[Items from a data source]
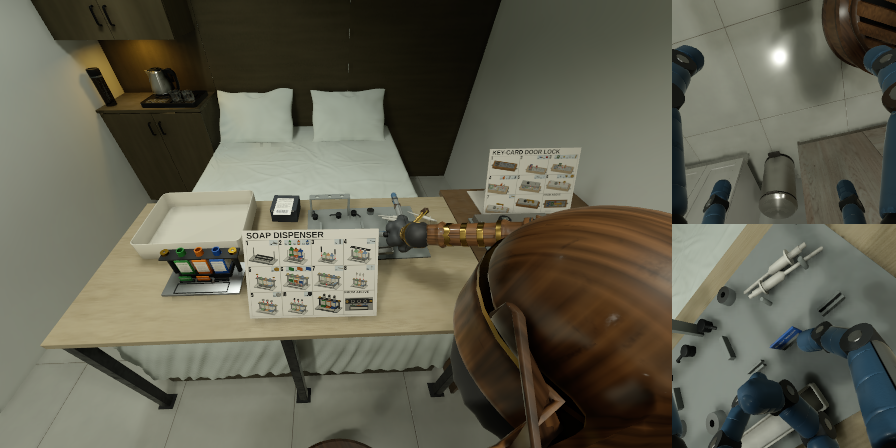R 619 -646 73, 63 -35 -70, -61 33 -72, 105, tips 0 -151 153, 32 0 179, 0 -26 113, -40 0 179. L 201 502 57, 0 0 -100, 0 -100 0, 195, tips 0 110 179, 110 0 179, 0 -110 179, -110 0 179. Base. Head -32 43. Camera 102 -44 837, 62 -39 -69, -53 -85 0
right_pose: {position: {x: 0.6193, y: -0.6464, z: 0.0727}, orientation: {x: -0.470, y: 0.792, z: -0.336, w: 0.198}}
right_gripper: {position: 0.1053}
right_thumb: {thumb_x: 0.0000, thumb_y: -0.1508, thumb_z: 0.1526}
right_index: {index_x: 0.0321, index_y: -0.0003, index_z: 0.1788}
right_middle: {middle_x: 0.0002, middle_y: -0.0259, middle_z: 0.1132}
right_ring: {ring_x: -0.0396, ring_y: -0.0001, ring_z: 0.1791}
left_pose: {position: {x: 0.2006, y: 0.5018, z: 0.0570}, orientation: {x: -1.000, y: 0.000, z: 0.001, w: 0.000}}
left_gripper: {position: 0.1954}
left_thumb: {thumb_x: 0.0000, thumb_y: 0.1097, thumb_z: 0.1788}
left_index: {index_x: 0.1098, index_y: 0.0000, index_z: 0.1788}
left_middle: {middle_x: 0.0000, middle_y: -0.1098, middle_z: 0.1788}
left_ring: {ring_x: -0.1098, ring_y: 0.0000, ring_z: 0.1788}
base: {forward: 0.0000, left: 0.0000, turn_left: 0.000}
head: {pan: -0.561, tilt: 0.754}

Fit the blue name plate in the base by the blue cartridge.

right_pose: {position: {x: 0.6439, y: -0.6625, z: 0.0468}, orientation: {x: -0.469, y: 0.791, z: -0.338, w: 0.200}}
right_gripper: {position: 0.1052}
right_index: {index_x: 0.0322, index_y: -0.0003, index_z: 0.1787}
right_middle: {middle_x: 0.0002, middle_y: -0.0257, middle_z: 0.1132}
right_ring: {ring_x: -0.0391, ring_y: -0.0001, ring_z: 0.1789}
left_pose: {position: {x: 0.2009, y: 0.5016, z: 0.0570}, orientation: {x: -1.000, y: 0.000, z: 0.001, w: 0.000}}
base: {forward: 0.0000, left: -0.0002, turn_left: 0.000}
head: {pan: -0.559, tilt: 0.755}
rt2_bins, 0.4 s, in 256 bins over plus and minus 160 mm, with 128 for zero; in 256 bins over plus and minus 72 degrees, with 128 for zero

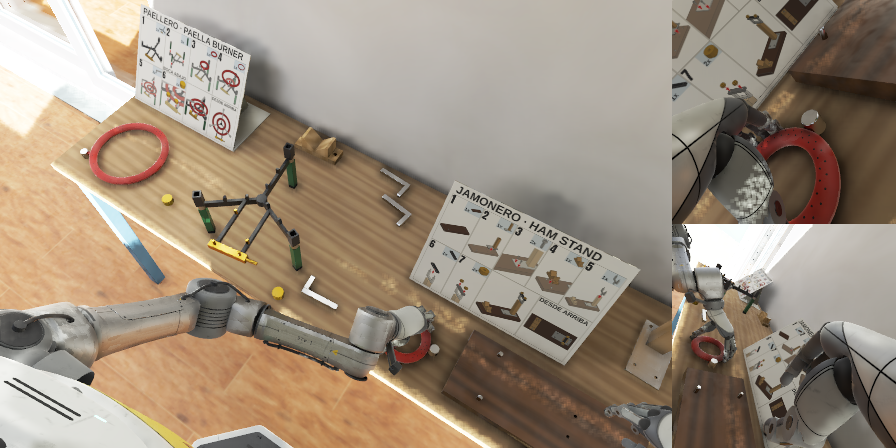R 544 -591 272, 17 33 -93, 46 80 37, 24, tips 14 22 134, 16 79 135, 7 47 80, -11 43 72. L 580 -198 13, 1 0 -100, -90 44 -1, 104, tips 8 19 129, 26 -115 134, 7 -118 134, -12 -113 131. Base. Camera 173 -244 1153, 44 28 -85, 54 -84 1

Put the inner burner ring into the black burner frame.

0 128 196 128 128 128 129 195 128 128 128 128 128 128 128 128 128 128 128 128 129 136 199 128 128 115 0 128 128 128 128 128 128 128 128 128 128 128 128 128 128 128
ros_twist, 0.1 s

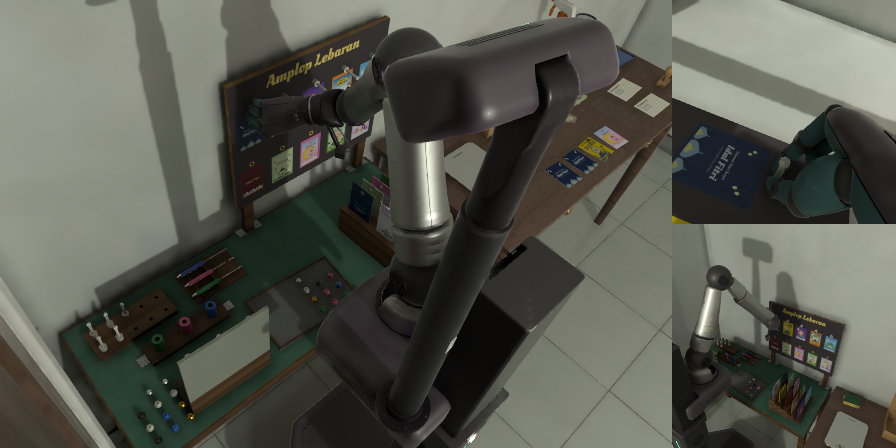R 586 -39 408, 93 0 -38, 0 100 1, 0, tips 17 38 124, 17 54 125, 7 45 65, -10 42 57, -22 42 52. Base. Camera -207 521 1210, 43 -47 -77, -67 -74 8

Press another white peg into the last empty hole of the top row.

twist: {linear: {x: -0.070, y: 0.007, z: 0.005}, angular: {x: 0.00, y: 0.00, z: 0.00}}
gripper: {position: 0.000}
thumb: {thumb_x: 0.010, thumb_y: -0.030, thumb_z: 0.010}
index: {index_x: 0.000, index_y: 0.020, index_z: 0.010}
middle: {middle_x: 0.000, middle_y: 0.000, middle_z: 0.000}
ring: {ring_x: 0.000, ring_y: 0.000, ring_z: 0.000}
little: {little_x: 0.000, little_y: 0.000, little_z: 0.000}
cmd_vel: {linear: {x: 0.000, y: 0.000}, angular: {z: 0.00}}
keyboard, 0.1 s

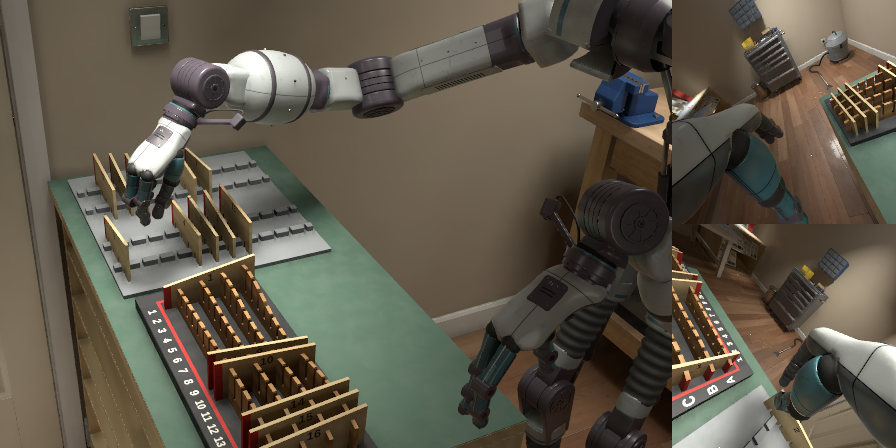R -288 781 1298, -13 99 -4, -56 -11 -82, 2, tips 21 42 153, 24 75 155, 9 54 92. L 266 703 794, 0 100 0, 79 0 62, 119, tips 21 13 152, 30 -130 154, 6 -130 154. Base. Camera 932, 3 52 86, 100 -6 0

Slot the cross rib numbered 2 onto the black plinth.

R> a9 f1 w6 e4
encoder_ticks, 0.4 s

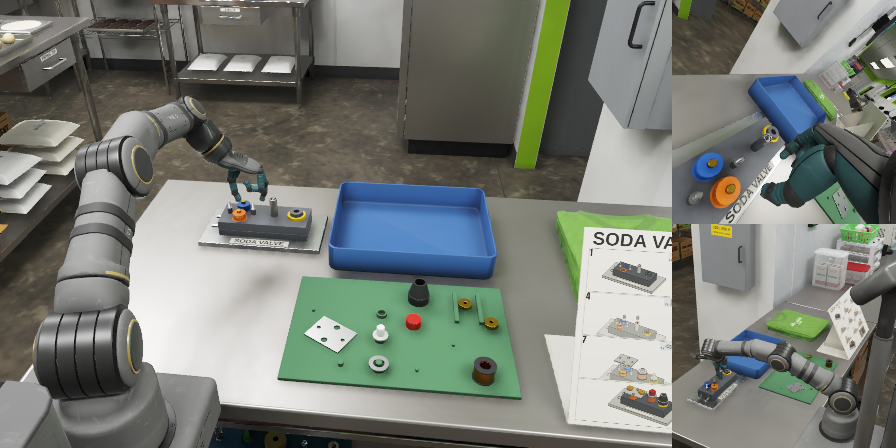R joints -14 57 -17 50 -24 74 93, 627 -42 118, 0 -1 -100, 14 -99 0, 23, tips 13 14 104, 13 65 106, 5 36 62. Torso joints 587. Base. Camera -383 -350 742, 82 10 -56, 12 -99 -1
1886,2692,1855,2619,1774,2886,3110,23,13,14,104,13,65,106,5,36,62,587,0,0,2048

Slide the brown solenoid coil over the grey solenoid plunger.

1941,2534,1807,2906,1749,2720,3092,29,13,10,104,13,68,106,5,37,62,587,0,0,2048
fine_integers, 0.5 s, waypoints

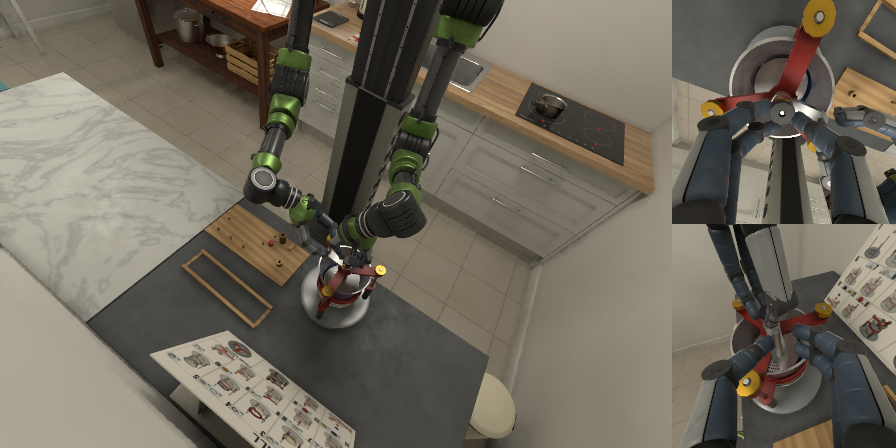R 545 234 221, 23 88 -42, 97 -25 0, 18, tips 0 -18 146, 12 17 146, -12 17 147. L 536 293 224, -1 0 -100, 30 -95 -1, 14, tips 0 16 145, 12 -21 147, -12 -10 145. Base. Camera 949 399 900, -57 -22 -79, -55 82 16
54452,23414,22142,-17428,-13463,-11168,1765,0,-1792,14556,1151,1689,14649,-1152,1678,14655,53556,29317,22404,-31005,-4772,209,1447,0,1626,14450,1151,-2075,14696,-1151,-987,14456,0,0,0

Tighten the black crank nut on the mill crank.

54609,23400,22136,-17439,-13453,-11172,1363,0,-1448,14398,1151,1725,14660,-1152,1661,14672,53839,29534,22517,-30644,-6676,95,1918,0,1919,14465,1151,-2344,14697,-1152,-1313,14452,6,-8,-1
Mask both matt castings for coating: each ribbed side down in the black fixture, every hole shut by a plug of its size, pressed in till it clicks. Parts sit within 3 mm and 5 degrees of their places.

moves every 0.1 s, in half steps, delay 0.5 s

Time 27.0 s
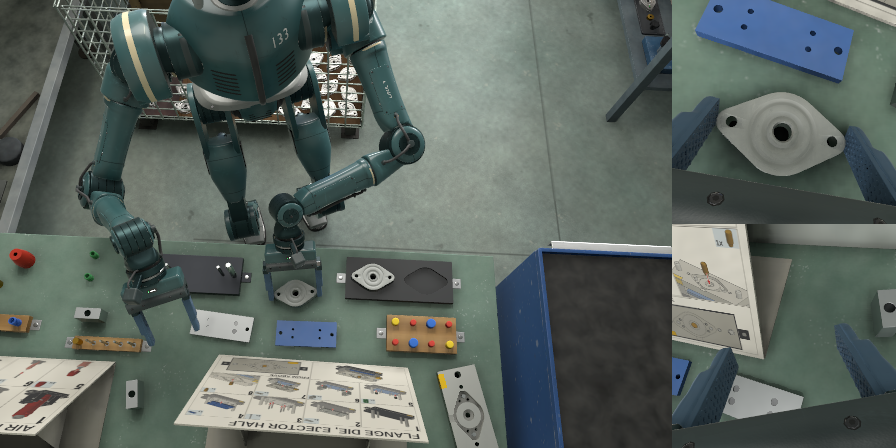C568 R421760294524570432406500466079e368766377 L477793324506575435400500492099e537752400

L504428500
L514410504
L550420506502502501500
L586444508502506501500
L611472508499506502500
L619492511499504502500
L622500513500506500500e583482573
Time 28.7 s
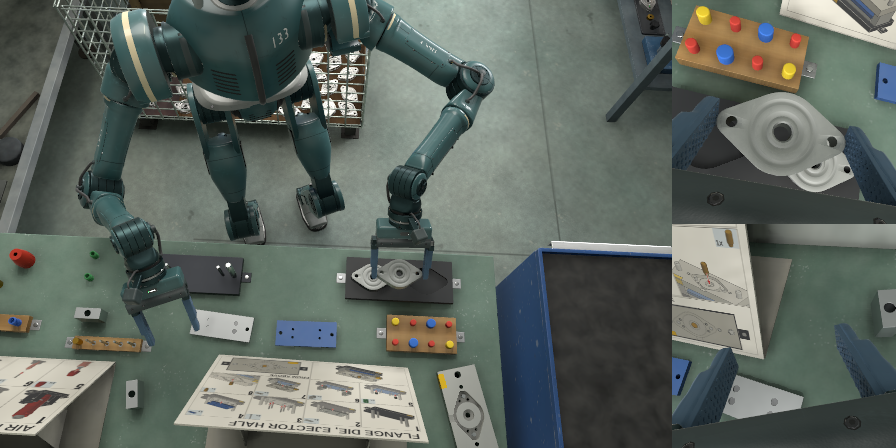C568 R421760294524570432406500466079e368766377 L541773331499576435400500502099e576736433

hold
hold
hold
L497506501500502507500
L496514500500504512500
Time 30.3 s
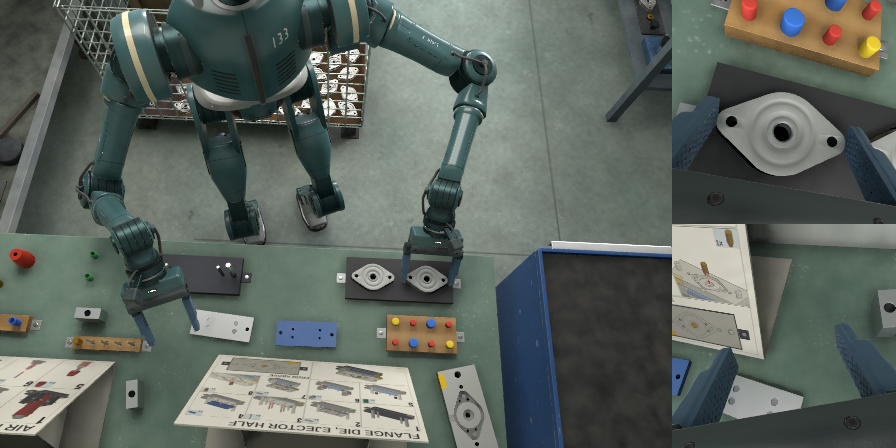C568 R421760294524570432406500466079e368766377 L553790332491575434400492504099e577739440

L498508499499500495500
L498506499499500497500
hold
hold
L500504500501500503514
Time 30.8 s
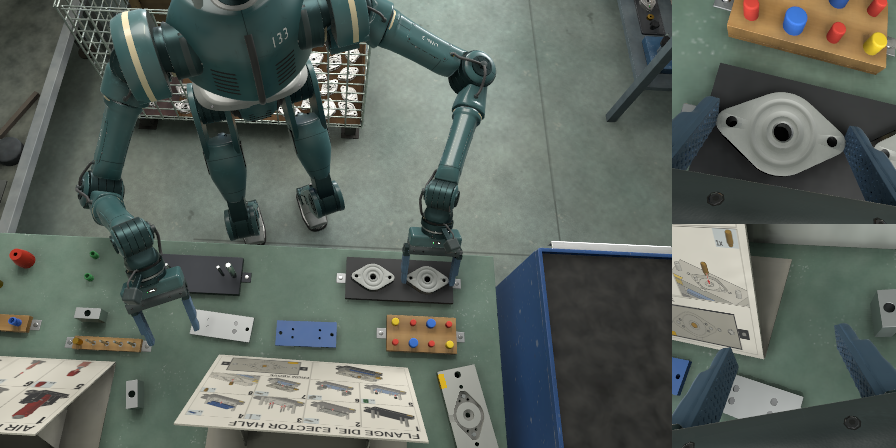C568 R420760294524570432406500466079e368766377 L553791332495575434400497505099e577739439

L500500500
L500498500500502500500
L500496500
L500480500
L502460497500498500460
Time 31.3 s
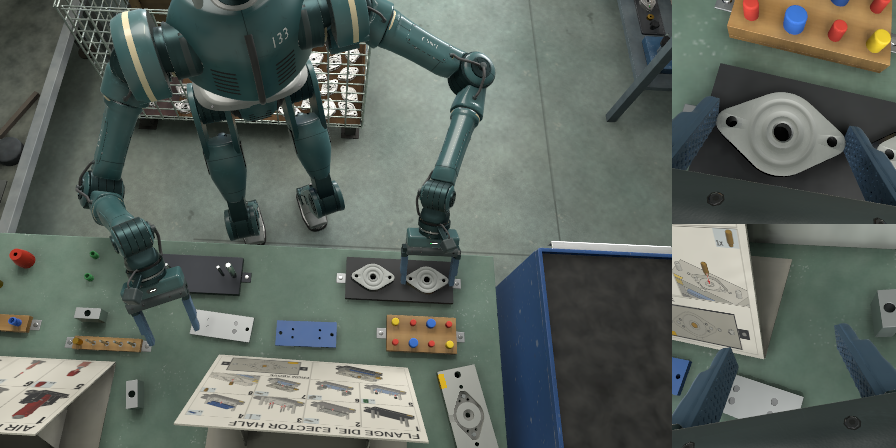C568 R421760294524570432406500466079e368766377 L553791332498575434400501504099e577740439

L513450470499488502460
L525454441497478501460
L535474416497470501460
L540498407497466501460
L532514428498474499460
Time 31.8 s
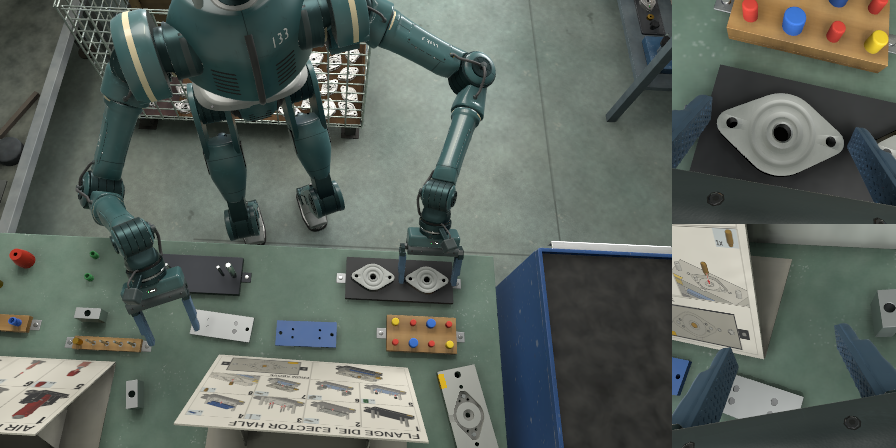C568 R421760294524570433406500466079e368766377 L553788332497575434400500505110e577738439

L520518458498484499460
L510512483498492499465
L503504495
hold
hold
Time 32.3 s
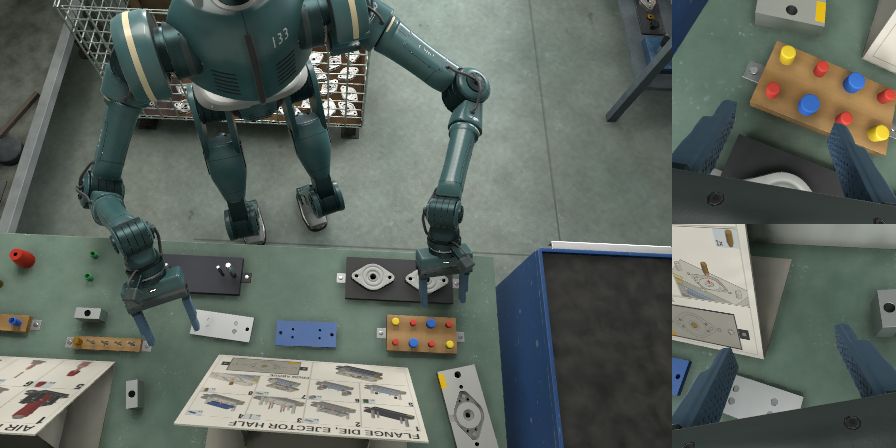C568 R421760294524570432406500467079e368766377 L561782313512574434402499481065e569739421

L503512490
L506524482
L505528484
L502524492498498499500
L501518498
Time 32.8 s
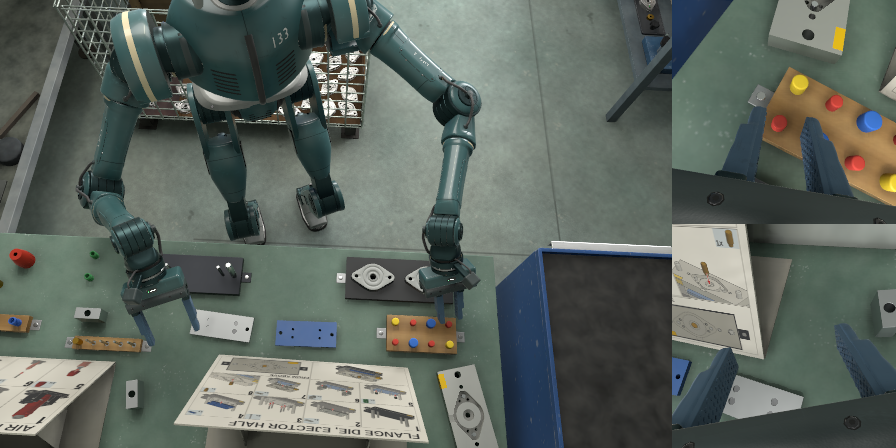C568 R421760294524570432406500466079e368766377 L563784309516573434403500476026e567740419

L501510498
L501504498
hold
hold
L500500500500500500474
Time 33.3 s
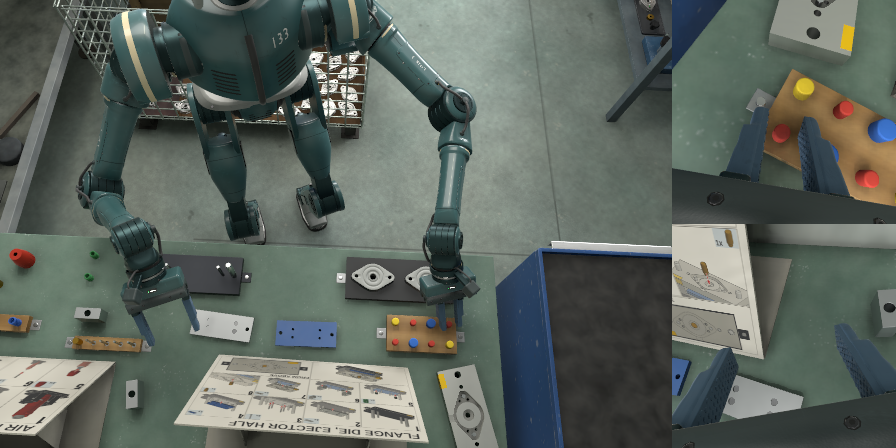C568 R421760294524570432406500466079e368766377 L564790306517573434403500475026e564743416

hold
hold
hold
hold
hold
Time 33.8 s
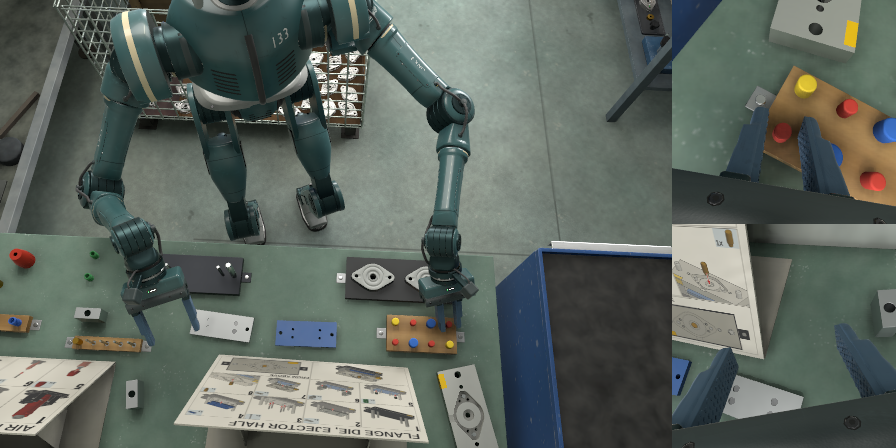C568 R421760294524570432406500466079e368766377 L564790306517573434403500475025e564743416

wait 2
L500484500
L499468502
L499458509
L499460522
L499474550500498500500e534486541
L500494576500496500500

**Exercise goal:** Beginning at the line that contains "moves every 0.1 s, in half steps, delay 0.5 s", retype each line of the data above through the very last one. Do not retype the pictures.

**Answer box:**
moves every 0.1 s, in half steps, delay 0.5 s

Time 27.0 s
C568 R421760294524570432406500466079e368766377 L477793324506575435400500492099e537752400

L504428500
L514410504
L550420506502502501500
L586444508502506501500
L611472508499506502500
L619492511499504502500
L622500513500506500500e583482573
Time 28.7 s
C568 R421760294524570432406500466079e368766377 L541773331499576435400500502099e576736433

hold
hold
hold
L497506501500502507500
L496514500500504512500
Time 30.3 s
C568 R421760294524570432406500466079e368766377 L553790332491575434400492504099e577739440

L498508499499500495500
L498506499499500497500
hold
hold
L500504500501500503514
Time 30.8 s
C568 R420760294524570432406500466079e368766377 L553791332495575434400497505099e577739439

L500500500
L500498500500502500500
L500496500
L500480500
L502460497500498500460
Time 31.3 s
C568 R421760294524570432406500466079e368766377 L553791332498575434400501504099e577740439

L513450470499488502460
L525454441497478501460
L535474416497470501460
L540498407497466501460
L532514428498474499460
Time 31.8 s
C568 R421760294524570433406500466079e368766377 L553788332497575434400500505110e577738439

L520518458498484499460
L510512483498492499465
L503504495
hold
hold
Time 32.3 s
C568 R421760294524570432406500467079e368766377 L561782313512574434402499481065e569739421

L503512490
L506524482
L505528484
L502524492498498499500
L501518498
Time 32.8 s
C568 R421760294524570432406500466079e368766377 L563784309516573434403500476026e567740419

L501510498
L501504498
hold
hold
L500500500500500500474
Time 33.3 s
C568 R421760294524570432406500466079e368766377 L564790306517573434403500475026e564743416

hold
hold
hold
hold
hold
Time 33.8 s
C568 R421760294524570432406500466079e368766377 L564790306517573434403500475025e564743416

wait 2
L500484500
L499468502
L499458509
L499460522
L499474550500498500500e534486541
L500494576500496500500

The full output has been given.